After the Civil War, in which at least 6,00,000 Americans were killed, the 13th Constitutional Amendment ended slavery in 1865. And over the next five years, the 14th and 15th Constitutional Amendments also granted equal citizenship and voting rights to blacks. Between 1866 and 1876, black voter registration soared to 85-90 per cent, and many freed blacks held political office, not only in local governments but also in the US House of Representatives and US Senate.
This period of reform collapsed in 1877. Thereafter, the southern states took away the voting rights of most blacks. Black civil rights, including where they could live, pray, eat and drink, how they commuted and traveled, were racially reformulated. And in Plessy vs. Ferguson (1896), the Supreme Court argued that blacks and whites, being racially dissimilar, had drastically different traits, which justified racial segregation.
As if this was not enough, the lynching of black Americans — for crossing racially permissible boundaries of conduct — acquired deadly proportions. “Lynchings were more than executions,” writes the historian Richard White. “They were public spectacles that often took place before large crowds. White men tortured black men, dismembering, castrating, and burning them. Photographers memorialised the murders. The photographs, turned into postcards, sold widely.”
After decades of racial subordination, these inequities were legally removed between the mid-1950s to mid-1960s. But the legal reforms notwithstanding, economic gaps have remained awfully wide. Most of all, anti-black violence has not disappeared.Lynch mobs do not lynch with abandon any more, and old-style riots and pogroms have also disappeared, but police violence against African Americans has been endemic, and black incarceration has alarmingly increased. Blacks make up 12 per cent of America today, but constitute 38 per cent of the imprisoned population. Criminality is far too easily associated with blacks.
Racial violence by a largely white police force has also repeatedly gone unpunished. Police unions have been strong, and prosecutors and juries have often given the benefit of the doubt to police officers, accepting too readily their arguments about their last minute decision to pull the trigger.
In this interminable history of violence and suffering, the frightful killing of George Floyd has become a tipping point. To quote Claudine Gay, a leading scholar of US race relations: “We have been here before, too many times, and that familiarity is part of the heartbreak and outrage of this moment. …we are confronted again by old hatreds and the enduring legacies of anti-black racism and inequality.”

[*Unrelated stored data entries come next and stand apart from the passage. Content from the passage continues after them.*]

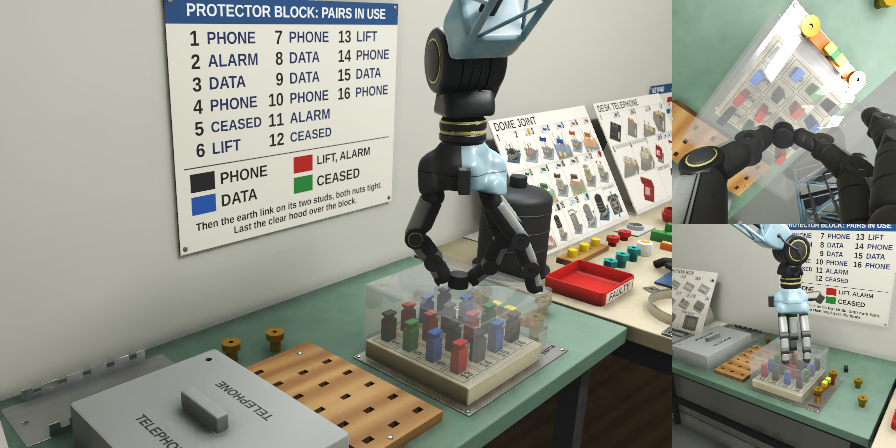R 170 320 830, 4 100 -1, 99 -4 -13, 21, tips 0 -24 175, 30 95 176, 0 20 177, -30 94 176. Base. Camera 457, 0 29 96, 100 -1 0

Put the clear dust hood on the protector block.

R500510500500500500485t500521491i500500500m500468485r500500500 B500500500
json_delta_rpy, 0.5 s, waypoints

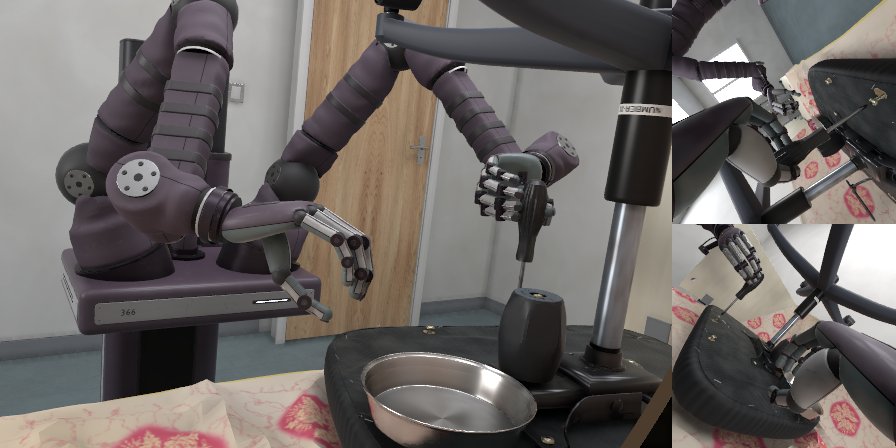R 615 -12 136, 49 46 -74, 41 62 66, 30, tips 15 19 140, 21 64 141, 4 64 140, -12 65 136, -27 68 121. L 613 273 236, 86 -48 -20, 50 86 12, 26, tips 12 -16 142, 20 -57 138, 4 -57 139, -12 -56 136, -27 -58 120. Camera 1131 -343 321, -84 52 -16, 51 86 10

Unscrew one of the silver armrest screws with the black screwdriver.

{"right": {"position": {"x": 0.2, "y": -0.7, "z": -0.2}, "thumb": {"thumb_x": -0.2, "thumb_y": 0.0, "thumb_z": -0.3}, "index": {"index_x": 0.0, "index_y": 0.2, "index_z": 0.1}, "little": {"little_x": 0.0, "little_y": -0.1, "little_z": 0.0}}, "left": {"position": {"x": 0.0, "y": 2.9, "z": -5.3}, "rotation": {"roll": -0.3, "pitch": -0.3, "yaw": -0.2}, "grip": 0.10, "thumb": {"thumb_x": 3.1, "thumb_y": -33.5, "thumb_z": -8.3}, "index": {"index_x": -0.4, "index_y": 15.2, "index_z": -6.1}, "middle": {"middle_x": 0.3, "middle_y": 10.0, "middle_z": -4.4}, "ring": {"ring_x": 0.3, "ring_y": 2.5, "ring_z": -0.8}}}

Just where is the country headed? Instead of calming anxiety, President Trump has intervened in a hugely partisan and provocative manner. When the right-wing militia, brandishing guns, entered Michigan’s state legislature last month, he called them “good people”. When some in the current agitation burned property, he called them “thugs’, threatening violence against all protestors. He draws no distinction between the many peaceful protestors and the few violent users of the protest. After a recent speech in which he said he would use the military if state governments failed to “dominate the streets”, he walked to a church next to the White House, holding the Bible in his hand. Instead of soothing the grieving black community, Trump in effect has launched his re-election campaign with the apparent calculation that racial polarisation, deepened by violence, and the support of evangelical Christians will facilitate his re-election. Guns and the Bible will define the election campaign.
The US seems to be headed for a tough and violent summer. And the pandemic, instead of waning, might also just rage on.